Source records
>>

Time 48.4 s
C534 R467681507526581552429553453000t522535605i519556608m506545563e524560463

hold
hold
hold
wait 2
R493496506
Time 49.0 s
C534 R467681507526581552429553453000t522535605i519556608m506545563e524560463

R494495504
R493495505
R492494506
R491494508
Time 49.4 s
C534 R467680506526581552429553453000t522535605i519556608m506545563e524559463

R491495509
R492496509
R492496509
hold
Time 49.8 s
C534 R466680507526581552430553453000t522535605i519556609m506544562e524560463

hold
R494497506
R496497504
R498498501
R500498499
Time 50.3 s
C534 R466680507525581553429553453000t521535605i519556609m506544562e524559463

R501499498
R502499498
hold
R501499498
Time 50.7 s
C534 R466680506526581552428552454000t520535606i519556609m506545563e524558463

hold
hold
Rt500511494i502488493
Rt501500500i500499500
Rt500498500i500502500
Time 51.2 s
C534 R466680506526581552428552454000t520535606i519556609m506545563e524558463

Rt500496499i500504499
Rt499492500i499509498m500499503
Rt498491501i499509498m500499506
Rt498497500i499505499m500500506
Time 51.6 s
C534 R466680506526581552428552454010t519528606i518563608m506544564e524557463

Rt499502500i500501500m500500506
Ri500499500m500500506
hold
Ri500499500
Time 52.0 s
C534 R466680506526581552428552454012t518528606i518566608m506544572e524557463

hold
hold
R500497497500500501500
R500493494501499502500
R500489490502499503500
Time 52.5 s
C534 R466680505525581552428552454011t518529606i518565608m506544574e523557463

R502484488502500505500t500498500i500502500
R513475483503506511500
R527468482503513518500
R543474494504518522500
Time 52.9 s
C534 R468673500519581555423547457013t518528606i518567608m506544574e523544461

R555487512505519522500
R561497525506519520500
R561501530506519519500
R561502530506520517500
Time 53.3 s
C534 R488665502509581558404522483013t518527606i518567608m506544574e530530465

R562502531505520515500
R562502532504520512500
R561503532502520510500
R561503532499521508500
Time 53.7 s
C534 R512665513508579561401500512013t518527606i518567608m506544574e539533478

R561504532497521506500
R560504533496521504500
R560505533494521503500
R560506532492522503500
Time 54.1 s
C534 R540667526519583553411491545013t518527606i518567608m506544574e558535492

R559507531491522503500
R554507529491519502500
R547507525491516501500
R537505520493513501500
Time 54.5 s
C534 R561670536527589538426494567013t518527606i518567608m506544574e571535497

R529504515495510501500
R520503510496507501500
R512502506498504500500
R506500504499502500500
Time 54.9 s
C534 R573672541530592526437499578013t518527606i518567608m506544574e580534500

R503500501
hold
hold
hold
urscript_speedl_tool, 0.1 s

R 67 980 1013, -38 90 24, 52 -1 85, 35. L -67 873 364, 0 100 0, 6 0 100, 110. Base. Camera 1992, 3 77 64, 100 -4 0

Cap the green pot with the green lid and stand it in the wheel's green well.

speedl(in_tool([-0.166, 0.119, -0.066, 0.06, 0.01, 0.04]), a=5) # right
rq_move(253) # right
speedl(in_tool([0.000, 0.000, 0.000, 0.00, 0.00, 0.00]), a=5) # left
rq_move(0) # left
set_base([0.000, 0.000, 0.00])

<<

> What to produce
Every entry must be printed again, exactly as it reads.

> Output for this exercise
Time 48.4 s
C534 R467681507526581552429553453000t522535605i519556608m506545563e524560463

hold
hold
hold
wait 2
R493496506
Time 49.0 s
C534 R467681507526581552429553453000t522535605i519556608m506545563e524560463

R494495504
R493495505
R492494506
R491494508
Time 49.4 s
C534 R467680506526581552429553453000t522535605i519556608m506545563e524559463

R491495509
R492496509
R492496509
hold
Time 49.8 s
C534 R466680507526581552430553453000t522535605i519556609m506544562e524560463

hold
R494497506
R496497504
R498498501
R500498499
Time 50.3 s
C534 R466680507525581553429553453000t521535605i519556609m506544562e524559463

R501499498
R502499498
hold
R501499498
Time 50.7 s
C534 R466680506526581552428552454000t520535606i519556609m506545563e524558463

hold
hold
Rt500511494i502488493
Rt501500500i500499500
Rt500498500i500502500
Time 51.2 s
C534 R466680506526581552428552454000t520535606i519556609m506545563e524558463

Rt500496499i500504499
Rt499492500i499509498m500499503
Rt498491501i499509498m500499506
Rt498497500i499505499m500500506
Time 51.6 s
C534 R466680506526581552428552454010t519528606i518563608m506544564e524557463

Rt499502500i500501500m500500506
Ri500499500m500500506
hold
Ri500499500
Time 52.0 s
C534 R466680506526581552428552454012t518528606i518566608m506544572e524557463

hold
hold
R500497497500500501500
R500493494501499502500
R500489490502499503500
Time 52.5 s
C534 R466680505525581552428552454011t518529606i518565608m506544574e523557463

R502484488502500505500t500498500i500502500
R513475483503506511500
R527468482503513518500
R543474494504518522500
Time 52.9 s
C534 R468673500519581555423547457013t518528606i518567608m506544574e523544461

R555487512505519522500
R561497525506519520500
R561501530506519519500
R561502530506520517500
Time 53.3 s
C534 R488665502509581558404522483013t518527606i518567608m506544574e530530465

R562502531505520515500
R562502532504520512500
R561503532502520510500
R561503532499521508500
Time 53.7 s
C534 R512665513508579561401500512013t518527606i518567608m506544574e539533478

R561504532497521506500
R560504533496521504500
R560505533494521503500
R560506532492522503500
Time 54.1 s
C534 R540667526519583553411491545013t518527606i518567608m506544574e558535492

R559507531491522503500
R554507529491519502500
R547507525491516501500
R537505520493513501500
Time 54.5 s
C534 R561670536527589538426494567013t518527606i518567608m506544574e571535497

R529504515495510501500
R520503510496507501500
R512502506498504500500
R506500504499502500500
Time 54.9 s
C534 R573672541530592526437499578013t518527606i518567608m506544574e580534500

R503500501
hold
hold
hold
urscript_speedl_tool, 0.1 s

R 67 980 1013, -38 90 24, 52 -1 85, 35. L -67 873 364, 0 100 0, 6 0 100, 110. Base. Camera 1992, 3 77 64, 100 -4 0

Cap the green pot with the green lid and stand it in the wheel's green well.

speedl(in_tool([-0.166, 0.119, -0.066, 0.06, 0.01, 0.04]), a=5) # right
rq_move(253) # right
speedl(in_tool([0.000, 0.000, 0.000, 0.00, 0.00, 0.00]), a=5) # left
rq_move(0) # left
set_base([0.000, 0.000, 0.00])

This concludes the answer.